Probabilmente no, se le aziende avessero già avuto dei protocolli sanitari prima del Covid, in questo momento sarebbe stato di grande aiuto per il viaggiatore o per chi deve gestire un viaggio, perché ci sarebbero stati dei procedimenti operativi già sviluppati. Una vera soluzione, attualmente necessaria, sarebbe una collaborazione a livello mondiale per prevedere determinati cambiamenti nei movimenti epidemiologici e legislativi di ogni stato. Così facendo, si riuscirebbe a raccogliere dati per ogni destinazione in modo da avere un protocollo più uniforme, ampio e sicuro. Ogni volta che un lavoratore effettua un viaggio raccoglie e visualizza informazioni.
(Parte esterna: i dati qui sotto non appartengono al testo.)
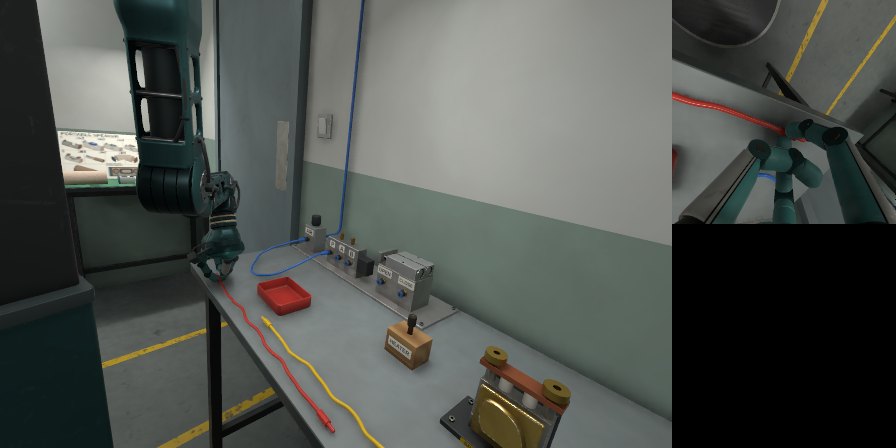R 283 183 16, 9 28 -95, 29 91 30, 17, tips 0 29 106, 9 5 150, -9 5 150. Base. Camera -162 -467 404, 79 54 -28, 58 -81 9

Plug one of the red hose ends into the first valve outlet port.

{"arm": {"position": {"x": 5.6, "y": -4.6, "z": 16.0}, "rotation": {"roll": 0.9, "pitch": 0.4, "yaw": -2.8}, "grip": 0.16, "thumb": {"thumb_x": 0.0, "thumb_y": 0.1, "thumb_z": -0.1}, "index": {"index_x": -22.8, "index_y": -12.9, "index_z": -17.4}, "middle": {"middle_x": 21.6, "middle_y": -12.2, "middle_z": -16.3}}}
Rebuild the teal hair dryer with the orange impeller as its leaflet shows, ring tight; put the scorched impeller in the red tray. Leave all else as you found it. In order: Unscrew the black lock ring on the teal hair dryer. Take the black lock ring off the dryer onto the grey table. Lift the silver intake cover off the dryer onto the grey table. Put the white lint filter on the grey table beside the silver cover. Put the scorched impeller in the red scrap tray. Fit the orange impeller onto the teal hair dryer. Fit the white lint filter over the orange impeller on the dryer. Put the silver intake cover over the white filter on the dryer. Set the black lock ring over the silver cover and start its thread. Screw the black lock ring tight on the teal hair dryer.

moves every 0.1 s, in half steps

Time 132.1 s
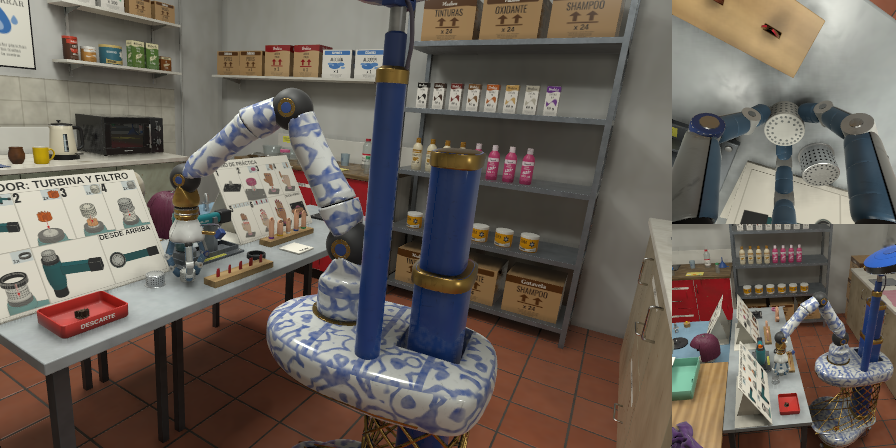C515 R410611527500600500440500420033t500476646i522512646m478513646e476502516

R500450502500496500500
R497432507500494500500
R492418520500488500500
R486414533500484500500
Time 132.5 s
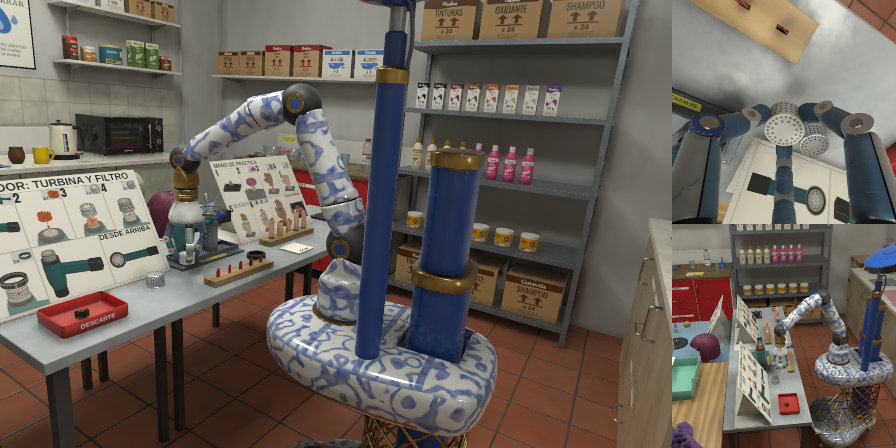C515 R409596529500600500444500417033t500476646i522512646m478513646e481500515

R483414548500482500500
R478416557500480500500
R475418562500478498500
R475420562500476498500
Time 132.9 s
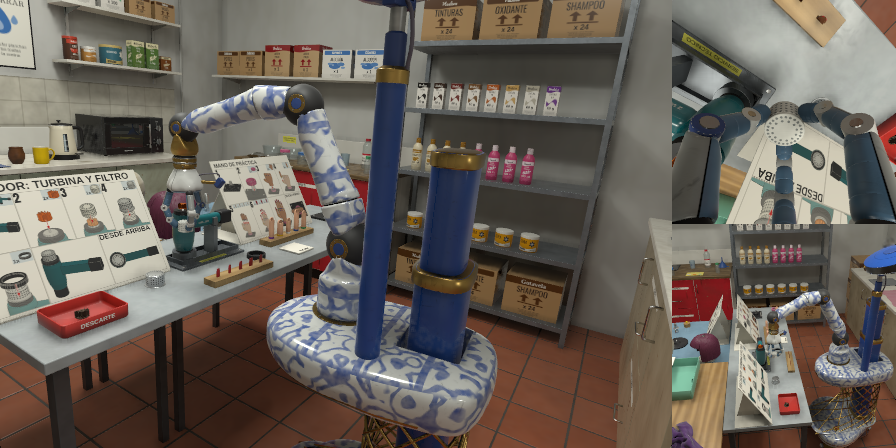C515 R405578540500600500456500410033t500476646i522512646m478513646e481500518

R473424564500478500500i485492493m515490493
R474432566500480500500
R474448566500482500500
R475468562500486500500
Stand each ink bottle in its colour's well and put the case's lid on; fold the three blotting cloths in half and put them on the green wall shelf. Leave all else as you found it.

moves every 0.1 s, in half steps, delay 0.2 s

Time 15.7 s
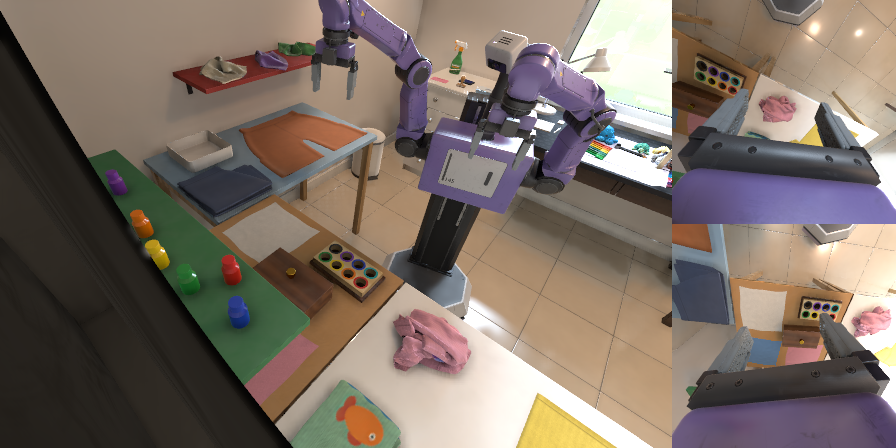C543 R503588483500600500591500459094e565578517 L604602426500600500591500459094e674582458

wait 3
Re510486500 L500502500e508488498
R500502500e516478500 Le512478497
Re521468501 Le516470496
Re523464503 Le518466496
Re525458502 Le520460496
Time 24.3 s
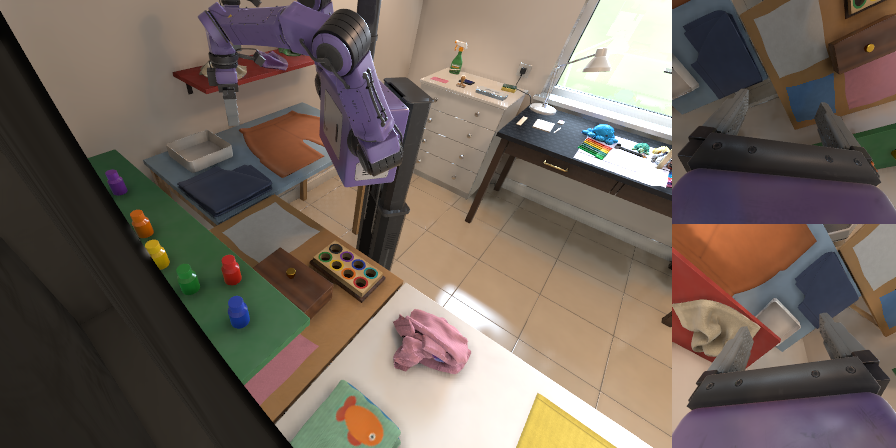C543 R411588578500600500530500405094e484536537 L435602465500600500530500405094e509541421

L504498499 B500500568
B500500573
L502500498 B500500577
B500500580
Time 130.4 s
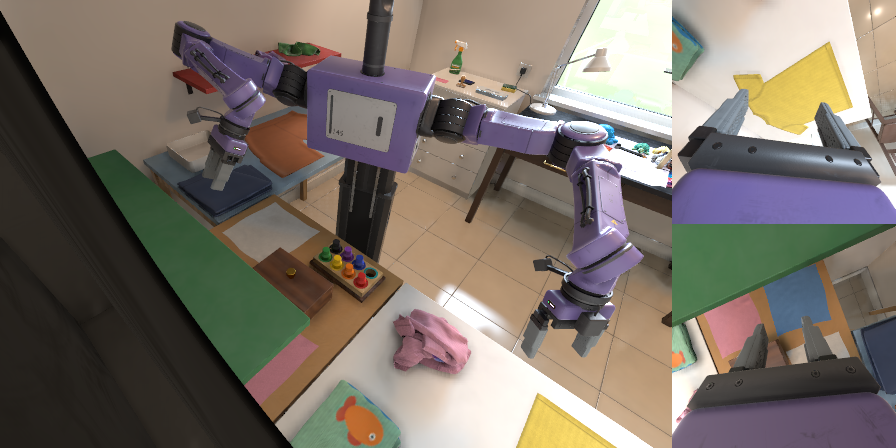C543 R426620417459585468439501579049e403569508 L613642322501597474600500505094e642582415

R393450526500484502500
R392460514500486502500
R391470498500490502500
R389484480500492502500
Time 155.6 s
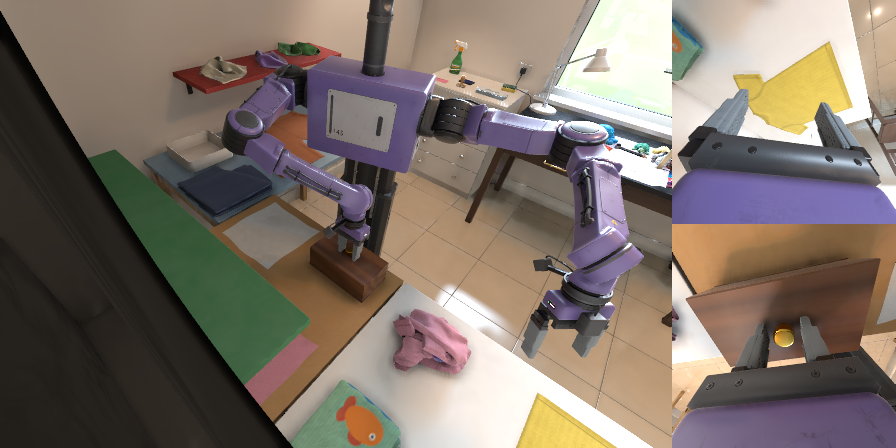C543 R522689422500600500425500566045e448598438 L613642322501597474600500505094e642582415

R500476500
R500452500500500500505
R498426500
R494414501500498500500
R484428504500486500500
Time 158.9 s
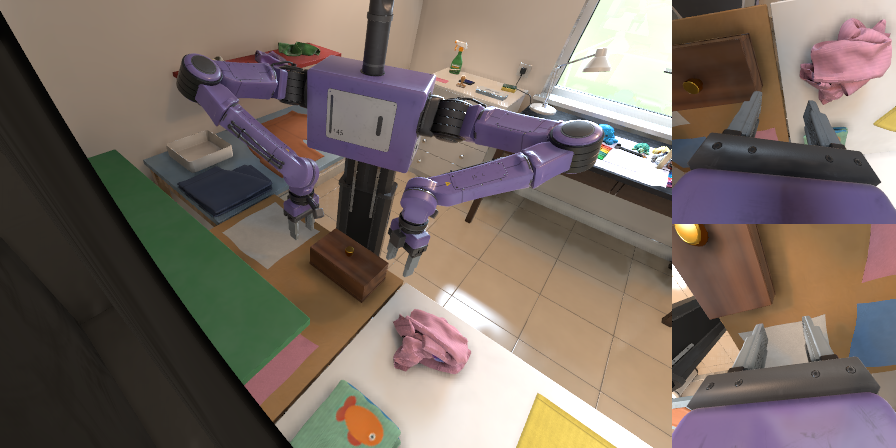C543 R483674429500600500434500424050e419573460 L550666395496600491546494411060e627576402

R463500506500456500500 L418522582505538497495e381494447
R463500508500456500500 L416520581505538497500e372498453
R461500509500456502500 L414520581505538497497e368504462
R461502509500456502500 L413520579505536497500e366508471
Come sulla conoscenza e prevenzione, sulla gestione di incidenti o su una determinata crisi, ma soprattutto si crea un bagaglio di esperienza.Esattamente come funziona il portale di Travel for business per la condivisione delle esperienze e dei suggerimenti per altri viaggiatori della sua community dove le persone possono scrivere e spiegare nel dettaglio le informazioni raccolte anche nella apposita sezione Travel Risk.

Così facendo potrebbero andare ad aiutare un lavoratore che invece, non essendo ancora partito, non possiede tutte quelle informazioni, poiché magari nella sua azienda ancora nessuno è andato in quella determinata destinazione.Quest’ultimo potrebbe permettere di andare a diminuire quell’incertezza che ci circonda ogni volta che dobbiamo intraprendere un viaggio in questo periodo.

Forse allora non viaggiare e non correre assolutamente nessun rischio non è la soluzione. Soprattutto in un’ottica a lungo termine, dove la necessità di avere una vera soluzione che permette anche di fare business è ormai necessaria e, forse, è arrivato il momento che anche tutte le aziende in giro per il mondo se ne rendano conto.